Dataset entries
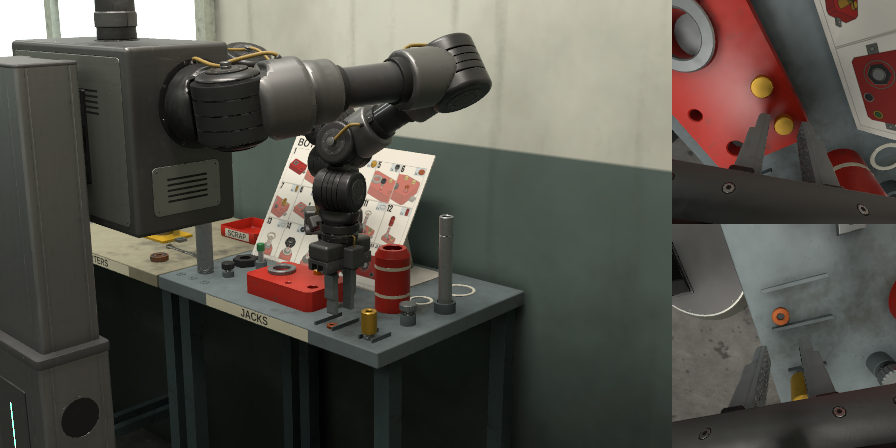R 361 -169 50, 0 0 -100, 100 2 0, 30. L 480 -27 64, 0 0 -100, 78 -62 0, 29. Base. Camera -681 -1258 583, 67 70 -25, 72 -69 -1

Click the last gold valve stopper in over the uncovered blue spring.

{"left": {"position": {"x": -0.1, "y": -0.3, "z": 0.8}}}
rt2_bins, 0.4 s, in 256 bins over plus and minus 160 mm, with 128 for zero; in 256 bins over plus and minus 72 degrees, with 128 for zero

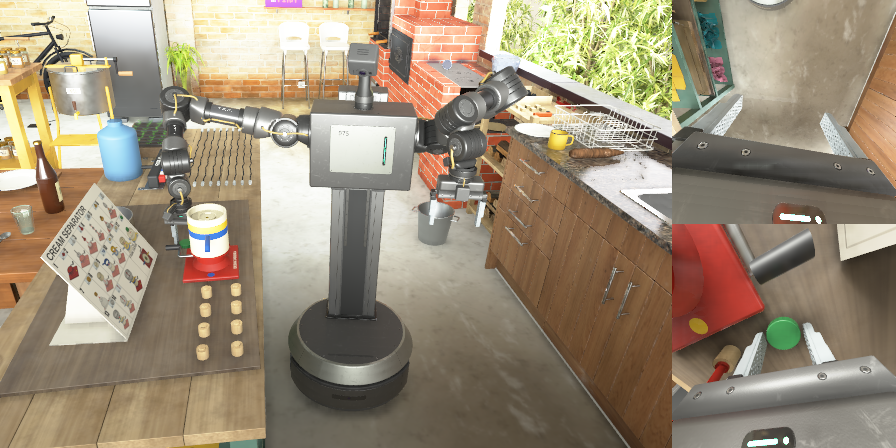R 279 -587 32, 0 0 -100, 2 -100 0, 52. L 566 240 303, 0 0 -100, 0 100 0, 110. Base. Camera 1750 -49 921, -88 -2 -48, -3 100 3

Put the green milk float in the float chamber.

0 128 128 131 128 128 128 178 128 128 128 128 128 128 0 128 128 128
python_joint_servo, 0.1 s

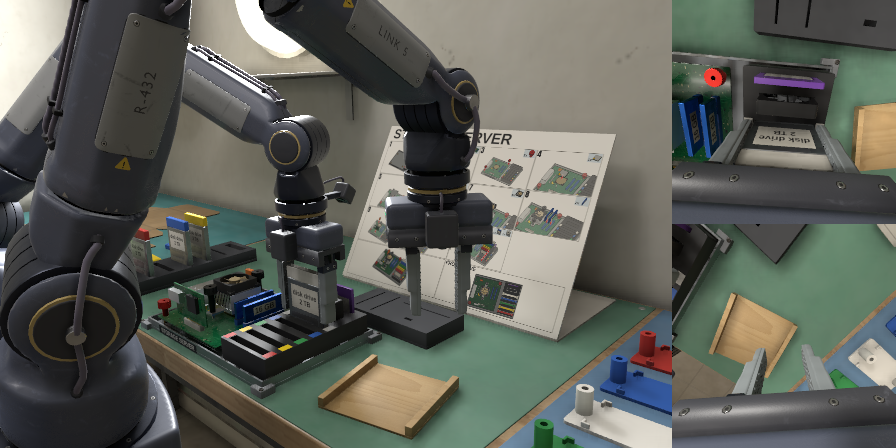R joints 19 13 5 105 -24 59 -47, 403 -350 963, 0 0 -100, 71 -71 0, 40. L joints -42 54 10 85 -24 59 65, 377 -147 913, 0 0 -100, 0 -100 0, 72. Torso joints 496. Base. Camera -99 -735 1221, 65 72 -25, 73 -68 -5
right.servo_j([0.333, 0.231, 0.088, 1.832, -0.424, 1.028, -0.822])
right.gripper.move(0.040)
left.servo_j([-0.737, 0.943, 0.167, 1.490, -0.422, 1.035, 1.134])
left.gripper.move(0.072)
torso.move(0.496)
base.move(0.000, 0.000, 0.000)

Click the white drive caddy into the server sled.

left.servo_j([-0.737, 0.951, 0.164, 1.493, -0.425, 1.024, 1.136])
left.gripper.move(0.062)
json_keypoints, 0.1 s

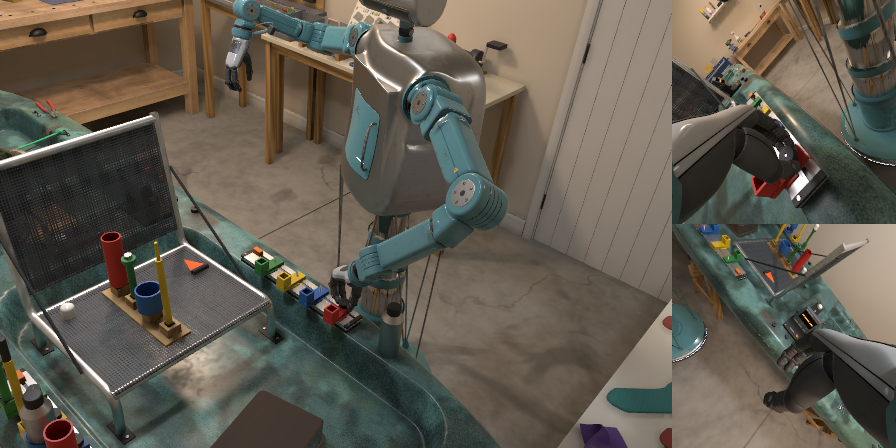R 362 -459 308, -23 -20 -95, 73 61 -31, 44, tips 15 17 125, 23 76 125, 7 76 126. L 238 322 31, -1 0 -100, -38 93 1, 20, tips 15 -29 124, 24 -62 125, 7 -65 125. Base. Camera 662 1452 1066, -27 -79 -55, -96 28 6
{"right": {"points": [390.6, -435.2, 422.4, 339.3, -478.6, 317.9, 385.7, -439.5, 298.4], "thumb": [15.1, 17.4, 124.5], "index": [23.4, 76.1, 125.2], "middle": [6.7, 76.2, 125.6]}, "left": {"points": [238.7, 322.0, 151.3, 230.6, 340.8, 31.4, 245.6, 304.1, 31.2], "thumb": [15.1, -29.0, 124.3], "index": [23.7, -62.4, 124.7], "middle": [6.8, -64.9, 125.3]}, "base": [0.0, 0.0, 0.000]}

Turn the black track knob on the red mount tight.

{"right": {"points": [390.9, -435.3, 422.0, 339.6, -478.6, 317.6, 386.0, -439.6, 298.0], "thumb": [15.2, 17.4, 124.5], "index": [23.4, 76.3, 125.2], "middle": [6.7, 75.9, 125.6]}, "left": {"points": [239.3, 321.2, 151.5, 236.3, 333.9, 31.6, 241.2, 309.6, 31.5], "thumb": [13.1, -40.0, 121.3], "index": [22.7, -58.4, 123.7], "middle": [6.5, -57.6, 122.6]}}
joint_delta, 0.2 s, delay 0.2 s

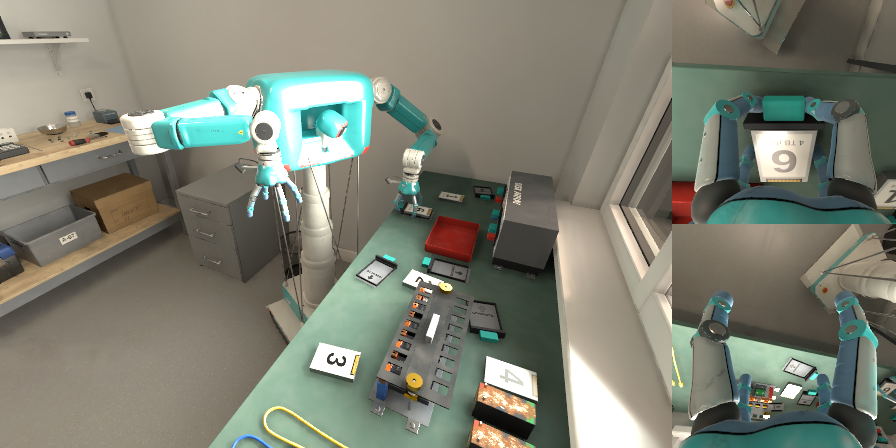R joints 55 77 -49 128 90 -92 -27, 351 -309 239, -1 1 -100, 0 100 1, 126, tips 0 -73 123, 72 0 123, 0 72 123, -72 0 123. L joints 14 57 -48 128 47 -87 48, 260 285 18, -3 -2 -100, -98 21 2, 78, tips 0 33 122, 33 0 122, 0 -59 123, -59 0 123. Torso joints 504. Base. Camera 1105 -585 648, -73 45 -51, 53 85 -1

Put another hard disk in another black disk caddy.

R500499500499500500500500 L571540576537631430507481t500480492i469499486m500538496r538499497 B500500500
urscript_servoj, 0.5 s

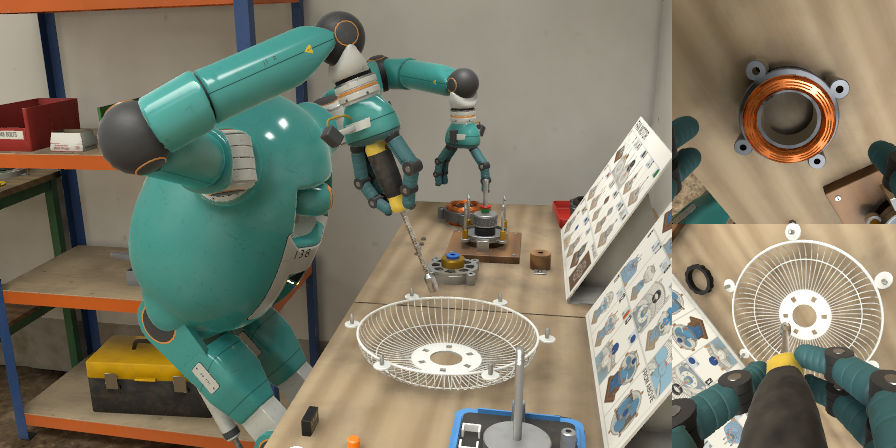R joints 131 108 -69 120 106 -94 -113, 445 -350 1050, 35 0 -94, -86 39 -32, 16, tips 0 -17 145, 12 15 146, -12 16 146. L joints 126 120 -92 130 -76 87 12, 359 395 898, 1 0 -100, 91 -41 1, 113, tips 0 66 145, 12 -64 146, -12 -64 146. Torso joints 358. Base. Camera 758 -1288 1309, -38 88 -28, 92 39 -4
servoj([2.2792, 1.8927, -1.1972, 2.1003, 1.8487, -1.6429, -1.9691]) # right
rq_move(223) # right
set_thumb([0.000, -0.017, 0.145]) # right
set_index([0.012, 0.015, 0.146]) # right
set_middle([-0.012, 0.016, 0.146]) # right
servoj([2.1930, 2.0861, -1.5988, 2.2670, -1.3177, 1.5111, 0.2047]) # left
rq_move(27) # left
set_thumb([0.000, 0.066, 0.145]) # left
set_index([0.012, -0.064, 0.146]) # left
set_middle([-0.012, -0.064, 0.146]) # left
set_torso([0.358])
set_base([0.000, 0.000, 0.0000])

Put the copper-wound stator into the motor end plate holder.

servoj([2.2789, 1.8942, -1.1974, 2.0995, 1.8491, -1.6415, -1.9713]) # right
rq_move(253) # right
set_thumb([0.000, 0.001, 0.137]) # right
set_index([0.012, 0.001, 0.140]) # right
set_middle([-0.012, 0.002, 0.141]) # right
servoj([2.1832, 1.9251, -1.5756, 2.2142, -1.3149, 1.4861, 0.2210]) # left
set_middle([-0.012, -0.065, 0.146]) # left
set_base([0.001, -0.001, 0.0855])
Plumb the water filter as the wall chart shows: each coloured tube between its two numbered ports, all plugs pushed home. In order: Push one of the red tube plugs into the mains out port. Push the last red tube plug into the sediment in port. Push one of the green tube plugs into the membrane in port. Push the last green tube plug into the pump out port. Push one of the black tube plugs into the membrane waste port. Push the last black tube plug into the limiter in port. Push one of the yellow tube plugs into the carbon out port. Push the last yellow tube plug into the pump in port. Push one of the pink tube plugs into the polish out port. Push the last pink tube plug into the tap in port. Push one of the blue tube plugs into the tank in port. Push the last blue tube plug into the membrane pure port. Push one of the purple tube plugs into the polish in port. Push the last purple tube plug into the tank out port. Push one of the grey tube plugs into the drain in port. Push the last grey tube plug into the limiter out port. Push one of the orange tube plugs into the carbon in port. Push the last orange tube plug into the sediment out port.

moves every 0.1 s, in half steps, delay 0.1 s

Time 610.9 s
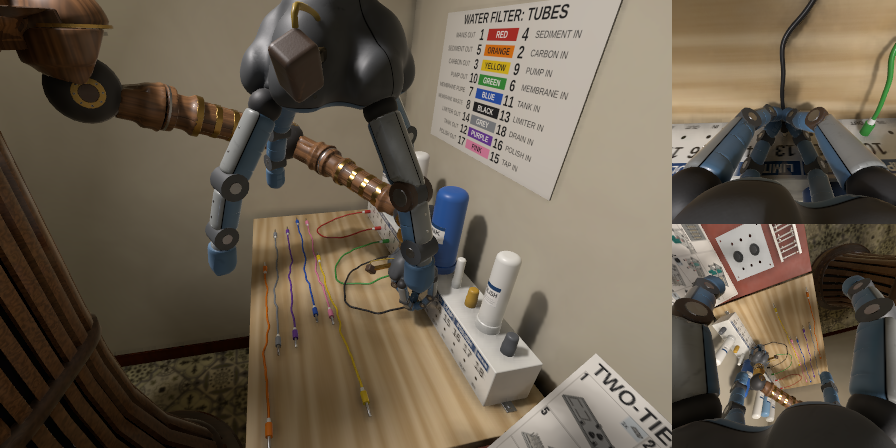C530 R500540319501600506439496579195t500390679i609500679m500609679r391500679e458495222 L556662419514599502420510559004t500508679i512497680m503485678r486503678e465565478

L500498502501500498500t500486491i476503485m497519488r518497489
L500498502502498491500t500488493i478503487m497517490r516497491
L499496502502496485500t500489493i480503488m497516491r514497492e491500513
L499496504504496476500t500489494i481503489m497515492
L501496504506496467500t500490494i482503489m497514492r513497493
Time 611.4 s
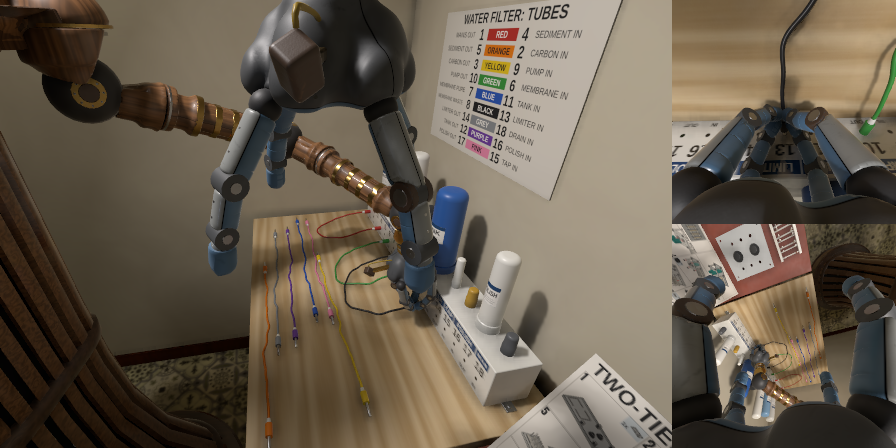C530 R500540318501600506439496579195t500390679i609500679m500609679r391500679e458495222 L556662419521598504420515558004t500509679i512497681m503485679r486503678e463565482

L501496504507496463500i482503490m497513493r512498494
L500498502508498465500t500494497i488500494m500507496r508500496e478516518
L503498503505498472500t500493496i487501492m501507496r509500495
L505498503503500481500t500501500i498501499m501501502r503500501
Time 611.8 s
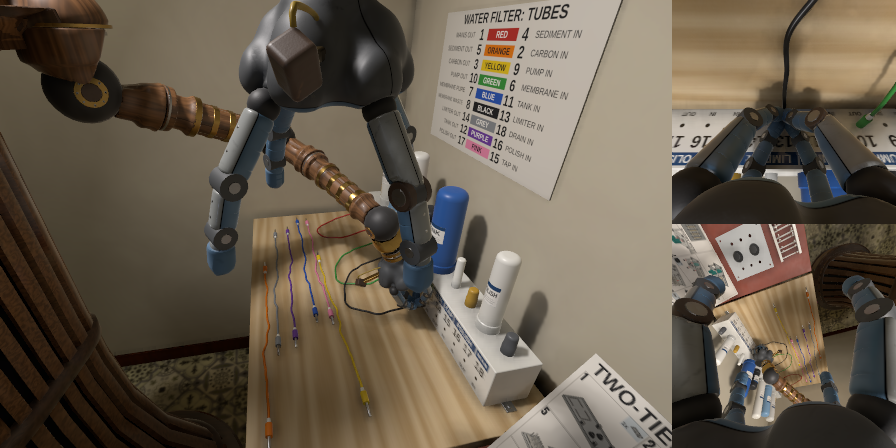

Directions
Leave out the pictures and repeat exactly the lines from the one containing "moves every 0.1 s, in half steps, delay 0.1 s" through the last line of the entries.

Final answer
moves every 0.1 s, in half steps, delay 0.1 s

Time 610.9 s
C530 R500540319501600506439496579195t500390679i609500679m500609679r391500679e458495222 L556662419514599502420510559004t500508679i512497680m503485678r486503678e465565478

L500498502501500498500t500486491i476503485m497519488r518497489
L500498502502498491500t500488493i478503487m497517490r516497491
L499496502502496485500t500489493i480503488m497516491r514497492e491500513
L499496504504496476500t500489494i481503489m497515492
L501496504506496467500t500490494i482503489m497514492r513497493
Time 611.4 s
C530 R500540318501600506439496579195t500390679i609500679m500609679r391500679e458495222 L556662419521598504420515558004t500509679i512497681m503485679r486503678e463565482

L501496504507496463500i482503490m497513493r512498494
L500498502508498465500t500494497i488500494m500507496r508500496e478516518
L503498503505498472500t500493496i487501492m501507496r509500495
L505498503503500481500t500501500i498501499m501501502r503500501
Time 611.8 s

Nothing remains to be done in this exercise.